Arsen meremas selimut di pangkuannya dan menundukkan kepalanya. Dia bingung harus menjawab apa. Dia sudah berhasil mengalihkan pembicaran itu kemarin malam. Kenapa ayahnya bertanya hal seperti ini lagi?

"Dek?"

"..."

"Papi ganti pertanyaannya. Seberapa banyak kamu melihat kejadian 26 tahun yang lalu itu, dek?"

Badan Arsen menegang dengan sendirinya.

"Ma-maksud papi apa? Arsen tidak mengerti,"

"Dek... Seberapa jauh kamu melihat tantemu masuk kesini dulu?"

Arsen terkejut sejadi-jadinya. Dia sampai mengangkat kepalanya dan menemukan ayahnya tengah menatap dirinya dan tatapan itu penuh dengan penyesalan juga kekhawatiran.

"Jawab, dek... Papi mohon," Pinta Alvaro dengan lirih.

Arsen meneguk ludahnya perlahan sebelum menjawab.

"Semuanya..." Ujar Arsen.

Hening. Kamar itu kembali hening dan hanya diisi deru ac.

"Maaf. Maafkan papi," Ujar Alvaro.

Arsen tertegun untuk sesaat. Dia tidak pernah mendengar ayahnya bersuara sangat lirih seperti itu. Suara itu penuh dengan rasa penyesalan. Arsen memberanikan diri membuka mulutnya.
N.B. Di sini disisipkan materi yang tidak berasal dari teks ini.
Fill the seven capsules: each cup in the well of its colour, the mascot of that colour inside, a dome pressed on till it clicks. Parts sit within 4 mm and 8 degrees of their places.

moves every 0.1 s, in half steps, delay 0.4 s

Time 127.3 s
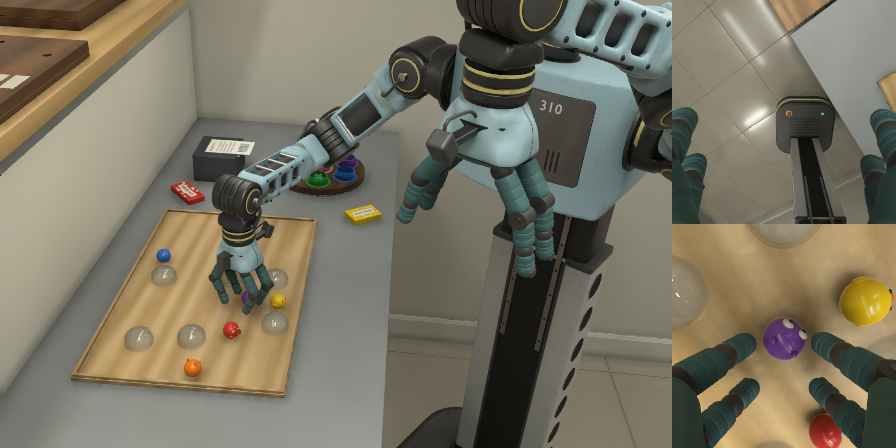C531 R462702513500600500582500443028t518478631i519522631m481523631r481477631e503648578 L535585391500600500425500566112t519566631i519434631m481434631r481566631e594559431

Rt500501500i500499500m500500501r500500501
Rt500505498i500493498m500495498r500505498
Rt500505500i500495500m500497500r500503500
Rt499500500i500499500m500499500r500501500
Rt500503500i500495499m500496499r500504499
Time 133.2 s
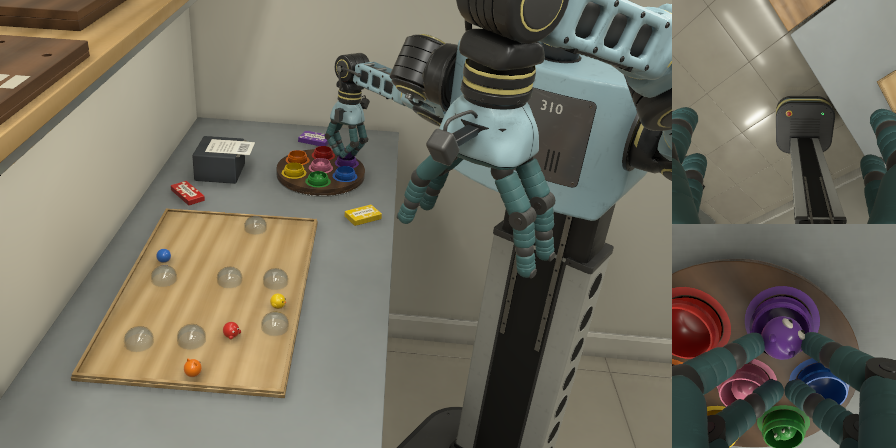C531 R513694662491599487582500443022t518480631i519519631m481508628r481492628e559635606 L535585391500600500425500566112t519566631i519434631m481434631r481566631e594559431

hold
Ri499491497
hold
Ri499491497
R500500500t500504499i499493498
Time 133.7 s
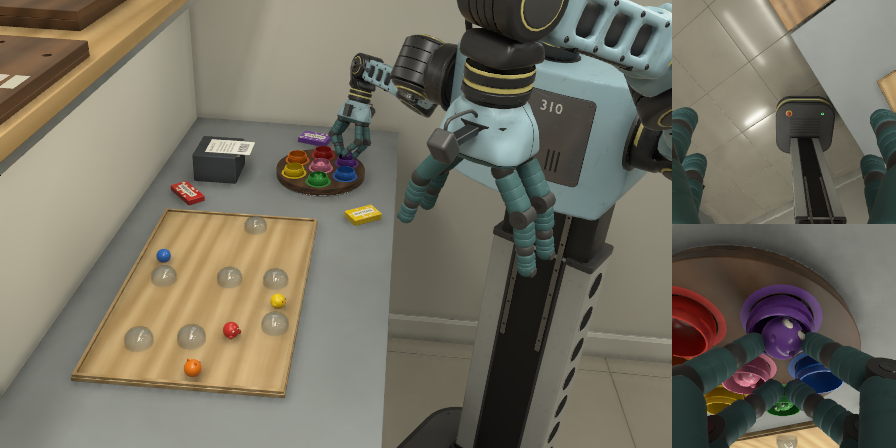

"Arsen tahu papi masih memanggil nama mami saat itu. Jadi, Arsen paham kalau papi mengira tante Lexie adalah mami,"

"Dek..."

"Arsen langsung lari ke kamar Alesha dan memukul kaki Alesha agar dia menangis,"

Arsen melihat Alvaro terkejut. Alvaro langsung memeluk Arsen erat-erat.

"Terima kasih, dek. Terima kasih," Ucap Alvaro tulus.

Kalau bukan karena Arsen, Alvaro pasti sudah melakukan dosa besar. Beruntung Arsen sangat cerdik sampai terpikirkan cara seperti itu untuk menghentikan Alvaro.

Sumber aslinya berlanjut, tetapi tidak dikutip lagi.